[Regression] Failhard, batch and retcodes #54521

Oloremo · 2019-09-18T20:20:48Z

Description of Issue

Seems like there are long forgotten issue regarding failhard support with batch.

Seems like an ability to stop batch execution after a first encountered error was added here: #22855

After that it was many times reported to be broken or not working as expected:
#29643 - supposed to be fixed by #31164
#44256 - not resolved, closed as stale.
#24996 - supposed to be fixed by #33048

As for 2019.2.0 Salt orchestration with failhard: True don't stop after a first error but continue to execute all hosts batch by batch.

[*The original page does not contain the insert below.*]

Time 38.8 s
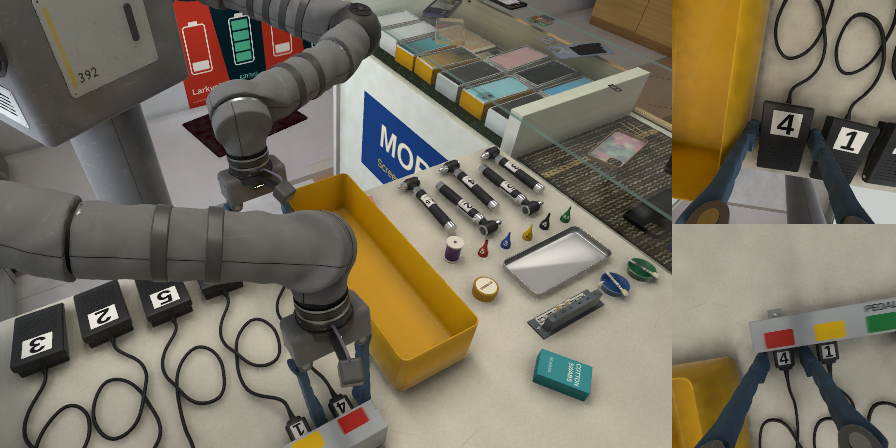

This behavior is very dangerous and could lead to applying broken state on the whole fleet before you even notice or to loss data and just a huge pain for any network consensus type of bootstrapping like Mysql Galera.

Setup

Steps to Reproduce Issue

Create an orchestration file:

issue:
  salt.state:
    - tgt: '*'
    - sls:
      - bug
    - batch: 1

Create a state file bug:

first:
  cmd.run:
    - name: echo "first"

will_fail:
  http.query:
    - name: 'http://127.0.0.1:10000'
    - status: 200

unreachable:
  cmd.run:
    - name: echo "unreachable"

execute this orchestration with failhard: True set in configs.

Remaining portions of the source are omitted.